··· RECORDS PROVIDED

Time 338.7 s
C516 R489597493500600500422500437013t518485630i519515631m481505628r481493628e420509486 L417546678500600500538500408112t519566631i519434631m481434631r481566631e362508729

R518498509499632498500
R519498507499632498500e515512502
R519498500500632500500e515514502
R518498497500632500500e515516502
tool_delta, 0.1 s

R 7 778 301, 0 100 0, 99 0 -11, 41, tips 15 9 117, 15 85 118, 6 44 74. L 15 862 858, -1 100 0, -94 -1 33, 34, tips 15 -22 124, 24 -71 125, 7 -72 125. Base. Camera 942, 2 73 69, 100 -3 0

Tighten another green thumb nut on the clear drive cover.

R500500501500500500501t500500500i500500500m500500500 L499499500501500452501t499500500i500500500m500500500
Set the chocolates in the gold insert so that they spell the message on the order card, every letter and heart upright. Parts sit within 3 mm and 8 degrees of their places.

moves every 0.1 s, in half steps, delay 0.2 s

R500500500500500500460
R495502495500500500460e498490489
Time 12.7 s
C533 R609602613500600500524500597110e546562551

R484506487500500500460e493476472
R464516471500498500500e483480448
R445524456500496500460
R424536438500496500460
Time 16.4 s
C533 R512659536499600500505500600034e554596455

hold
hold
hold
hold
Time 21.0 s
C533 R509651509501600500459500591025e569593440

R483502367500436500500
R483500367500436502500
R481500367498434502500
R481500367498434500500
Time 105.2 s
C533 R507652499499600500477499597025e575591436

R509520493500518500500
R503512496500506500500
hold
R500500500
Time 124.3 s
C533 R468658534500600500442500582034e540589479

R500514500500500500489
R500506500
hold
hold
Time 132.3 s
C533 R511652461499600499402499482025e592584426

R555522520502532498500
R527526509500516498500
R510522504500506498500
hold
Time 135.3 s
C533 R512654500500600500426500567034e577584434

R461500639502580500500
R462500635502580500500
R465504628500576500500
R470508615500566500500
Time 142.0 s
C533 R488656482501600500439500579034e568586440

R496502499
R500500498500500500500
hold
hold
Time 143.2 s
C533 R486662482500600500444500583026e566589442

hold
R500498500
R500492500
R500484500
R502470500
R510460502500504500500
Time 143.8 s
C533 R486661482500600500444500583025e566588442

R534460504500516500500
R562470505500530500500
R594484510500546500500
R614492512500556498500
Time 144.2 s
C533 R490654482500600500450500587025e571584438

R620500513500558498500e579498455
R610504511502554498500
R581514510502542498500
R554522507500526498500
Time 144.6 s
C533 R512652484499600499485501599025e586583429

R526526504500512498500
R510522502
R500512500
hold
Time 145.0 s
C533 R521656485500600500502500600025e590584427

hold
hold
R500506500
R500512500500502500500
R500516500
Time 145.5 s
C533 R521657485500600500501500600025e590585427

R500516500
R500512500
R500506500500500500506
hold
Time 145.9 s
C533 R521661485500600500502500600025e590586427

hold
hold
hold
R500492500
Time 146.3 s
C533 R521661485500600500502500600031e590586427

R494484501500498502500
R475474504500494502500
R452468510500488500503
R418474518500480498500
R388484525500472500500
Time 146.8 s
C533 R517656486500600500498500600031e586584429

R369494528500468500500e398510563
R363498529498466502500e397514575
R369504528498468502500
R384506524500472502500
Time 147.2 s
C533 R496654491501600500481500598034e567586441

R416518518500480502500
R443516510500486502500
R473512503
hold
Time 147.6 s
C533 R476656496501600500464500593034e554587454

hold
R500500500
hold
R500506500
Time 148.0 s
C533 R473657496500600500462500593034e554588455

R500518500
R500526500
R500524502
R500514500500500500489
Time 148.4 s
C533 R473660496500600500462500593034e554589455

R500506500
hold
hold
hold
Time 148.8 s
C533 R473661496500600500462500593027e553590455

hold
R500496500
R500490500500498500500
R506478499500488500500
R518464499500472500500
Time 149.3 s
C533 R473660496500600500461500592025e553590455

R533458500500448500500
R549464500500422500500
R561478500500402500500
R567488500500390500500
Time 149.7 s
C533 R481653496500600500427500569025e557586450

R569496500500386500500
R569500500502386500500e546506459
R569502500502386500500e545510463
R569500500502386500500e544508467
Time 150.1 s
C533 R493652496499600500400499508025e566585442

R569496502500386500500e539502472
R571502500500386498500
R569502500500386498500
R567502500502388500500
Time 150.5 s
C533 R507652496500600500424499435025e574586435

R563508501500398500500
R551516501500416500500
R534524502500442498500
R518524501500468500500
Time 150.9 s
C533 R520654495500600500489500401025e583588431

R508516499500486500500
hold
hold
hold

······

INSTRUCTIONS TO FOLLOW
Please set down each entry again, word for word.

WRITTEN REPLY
Time 338.7 s
C516 R489597493500600500422500437013t518485630i519515631m481505628r481493628e420509486 L417546678500600500538500408112t519566631i519434631m481434631r481566631e362508729

R518498509499632498500
R519498507499632498500e515512502
R519498500500632500500e515514502
R518498497500632500500e515516502
tool_delta, 0.1 s

R 7 778 301, 0 100 0, 99 0 -11, 41, tips 15 9 117, 15 85 118, 6 44 74. L 15 862 858, -1 100 0, -94 -1 33, 34, tips 15 -22 124, 24 -71 125, 7 -72 125. Base. Camera 942, 2 73 69, 100 -3 0

Tighten another green thumb nut on the clear drive cover.

R500500501500500500501t500500500i500500500m500500500 L499499500501500452501t499500500i500500500m500500500
Set the chocolates in the gold insert so that they spell the message on the order card, every letter and heart upright. Parts sit within 3 mm and 8 degrees of their places.

moves every 0.1 s, in half steps, delay 0.2 s

R500500500500500500460
R495502495500500500460e498490489
Time 12.7 s
C533 R609602613500600500524500597110e546562551

R484506487500500500460e493476472
R464516471500498500500e483480448
R445524456500496500460
R424536438500496500460
Time 16.4 s
C533 R512659536499600500505500600034e554596455

hold
hold
hold
hold
Time 21.0 s
C533 R509651509501600500459500591025e569593440

R483502367500436500500
R483500367500436502500
R481500367498434502500
R481500367498434500500
Time 105.2 s
C533 R507652499499600500477499597025e575591436

R509520493500518500500
R503512496500506500500
hold
R500500500
Time 124.3 s
C533 R468658534500600500442500582034e540589479

R500514500500500500489
R500506500
hold
hold
Time 132.3 s
C533 R511652461499600499402499482025e592584426

R555522520502532498500
R527526509500516498500
R510522504500506498500
hold
Time 135.3 s
C533 R512654500500600500426500567034e577584434

R461500639502580500500
R462500635502580500500
R465504628500576500500
R470508615500566500500
Time 142.0 s
C533 R488656482501600500439500579034e568586440

R496502499
R500500498500500500500
hold
hold
Time 143.2 s
C533 R486662482500600500444500583026e566589442

hold
R500498500
R500492500
R500484500
R502470500
R510460502500504500500
Time 143.8 s
C533 R486661482500600500444500583025e566588442

R534460504500516500500
R562470505500530500500
R594484510500546500500
R614492512500556498500
Time 144.2 s
C533 R490654482500600500450500587025e571584438

R620500513500558498500e579498455
R610504511502554498500
R581514510502542498500
R554522507500526498500
Time 144.6 s
C533 R512652484499600499485501599025e586583429

R526526504500512498500
R510522502
R500512500
hold
Time 145.0 s
C533 R521656485500600500502500600025e590584427

hold
hold
R500506500
R500512500500502500500
R500516500
Time 145.5 s
C533 R521657485500600500501500600025e590585427

R500516500
R500512500
R500506500500500500506
hold
Time 145.9 s
C533 R521661485500600500502500600025e590586427

hold
hold
hold
R500492500
Time 146.3 s
C533 R521661485500600500502500600031e590586427

R494484501500498502500
R475474504500494502500
R452468510500488500503
R418474518500480498500
R388484525500472500500
Time 146.8 s
C533 R517656486500600500498500600031e586584429

R369494528500468500500e398510563
R363498529498466502500e397514575
R369504528498468502500
R384506524500472502500
Time 147.2 s
C533 R496654491501600500481500598034e567586441

R416518518500480502500
R443516510500486502500
R473512503
hold
Time 147.6 s
C533 R476656496501600500464500593034e554587454

hold
R500500500
hold
R500506500
Time 148.0 s
C533 R473657496500600500462500593034e554588455

R500518500
R500526500
R500524502
R500514500500500500489
Time 148.4 s
C533 R473660496500600500462500593034e554589455

R500506500
hold
hold
hold
Time 148.8 s
C533 R473661496500600500462500593027e553590455

hold
R500496500
R500490500500498500500
R506478499500488500500
R518464499500472500500
Time 149.3 s
C533 R473660496500600500461500592025e553590455

R533458500500448500500
R549464500500422500500
R561478500500402500500
R567488500500390500500
Time 149.7 s
C533 R481653496500600500427500569025e557586450

R569496500500386500500
R569500500502386500500e546506459
R569502500502386500500e545510463
R569500500502386500500e544508467
Time 150.1 s
C533 R493652496499600500400499508025e566585442

R569496502500386500500e539502472
R571502500500386498500
R569502500500386498500
R567502500502388500500
Time 150.5 s
C533 R507652496500600500424499435025e574586435

R563508501500398500500
R551516501500416500500
R534524502500442498500
R518524501500468500500
Time 150.9 s
C533 R520654495500600500489500401025e583588431

R508516499500486500500
hold
hold
hold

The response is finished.